General disse à época para a PGR que não foi discutida em reunião a perseguição a servidores da Receita que flagraram crimes de Flávio Bolsonaro. Áudio desmente o general e mostra toda a trama para afastar os auditores
A Operação Última Milha, da Polícia Federal, que teve o sigilo retirado nesta quinta-feira (11), jogou por terra a versão apresentada pelo general Heleno, à época chefe do Gabinete de Segurança da Presidência (GSI), à Procuradoria Geral da República (PGR), quando da investigação sobre a reunião da Abin com a participação de Bolsonaro, Ramagem e o general para abafar os crimes cometidos por Flávio Bolsonaro.
Na reunião também participaram advogados de Flávio Bolsonaro. Ao vir á publico o escândalo, Heleno respondeu à PGR através de um ofício expedido em 17 de dezembro de 2020. O então ministro do GSI responde à PGR com críticas à imprensa e diz que, na reunião, apenas ouviu os relatos das advogadas de Flávio Bolsonaro e afirmou que os assuntos não eram de competência do GSI nem da Abin.
Segue o relato – agora desmentido – de Augusto Heleno: “À guisa de conclusão, esta autoridade se contrapõe veementemente ao conteúdo das matérias jornalísticas e às ações que nelas se fundam, ressaltando que, conforme informações obtidas do diretor-geral da Abin, nenhum relatório foi produzido, pela agência, para orientar a defesa do senador Flávio Bolsonaro. (…)”, disse Heleno.
“Limitei-me a ouvir o que tinham a dizer e, diante dos fatos, que não possuíam qualquer envolvimento com a Segurança Institucional, concluí que não era da competência do GSI, nem da Abin, interferir no assunto”, acrescentou o auxiliar de Bolsonaro.
“Desliguei-me, juntamente com o GSI, totalmente, desse assunto”, prosseguiu Heleno. “Só voltei a conversar com o delegado Alexandre Ramagem sobre o tema, quando o jornalista Guilherme Amado publicou, na revista Época, matéria sobre dois supostos relatórios, produzidos pela Abin, para orientar a defesa”, concluiu o general.

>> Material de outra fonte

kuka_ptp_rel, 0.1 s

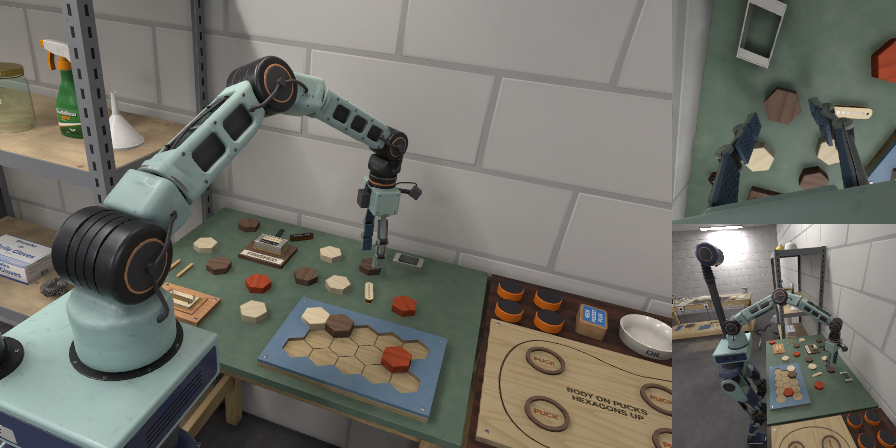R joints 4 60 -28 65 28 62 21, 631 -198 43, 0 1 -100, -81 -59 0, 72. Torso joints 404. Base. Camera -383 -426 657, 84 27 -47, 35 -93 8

O inquérito divulgado pela PF na última quinta (11) desmente a versão do general Heleno e afirma que, em áudio de uma hora e oito minutos, Alexandre Ramagem (PL-RJ) e o general, além do próprio Jair Bolsonaro, participaram da reunião. No encontro, Ramagem sugere a instauração de um procedimento administrativo contra auditores da Receita Federal para anular a investigação das rachadinhas, bem como retirar alguns servidores de seus respectivos cargos, ajudando a defesa do filho mais velho de Bolsonaro
Na época, servidores da Receita Federal que detectaram as operações de lavagem de dinheiro do filho mais velho de Bolsonaro para despistar os recursos obtidos com o esquema de rachadinha em seu gabinete na Assembleia Legislativa do Rio, foram perseguidos e afastados de seus cargos. A perseguição estava diretamente associada à ação da “Abin paralela”, agora revelada em detalhes, e que era dirigida à época por Alexandre Ramagem.
Para a PF, o conteúdo do áudio reforça a convicção de uso de estrutura da Abin para atender aos interesses da família Bolsonaro. “A premissa investigativa ainda é corroborada pelo áudio de 01:08 (uma hora e oito minutos) possivelmente gravado pelo del. Alexandre Ramagem no qual o então presidente da República Jair Bolsonaro, o GSI general Heleno e possivelmente advogada do senador Flávio Bolsonaro tratam sobre as supostas irregularidades cometidas pelos auditores da Receita Federal na confecção do Relatório de Inteligência Fiscal que deu causa à investigação”, diz o relatório
“Neste áudio é possível identificar a atuação do del. Alexandre Ramagem indicando, em suma, que seria necessário a instauração de procedimento administrativo contra os auditores da Receita com o objetivo de anular a investigação, bem como retirar alguns auditores de seus respectivos cargos”, prossegue o relatório da PF.
Mensagens também corroboram as suspeitas da PF. Além da reunião com a defesa de Flávio Bolsonaro, a PF encontrou mensagens que mostram auxiliares de Ramagem na Abin levantando informações contra auditores da Receita. O agente da PF Marcelo Bormevet e o militar Giancarlo Rodrigues levantaram “podres e relações políticas” dos auditores que fizeram relatório apontando os crimes de Flávio Bolsonaro. Esses agentes foram presos na Operação Última Milha.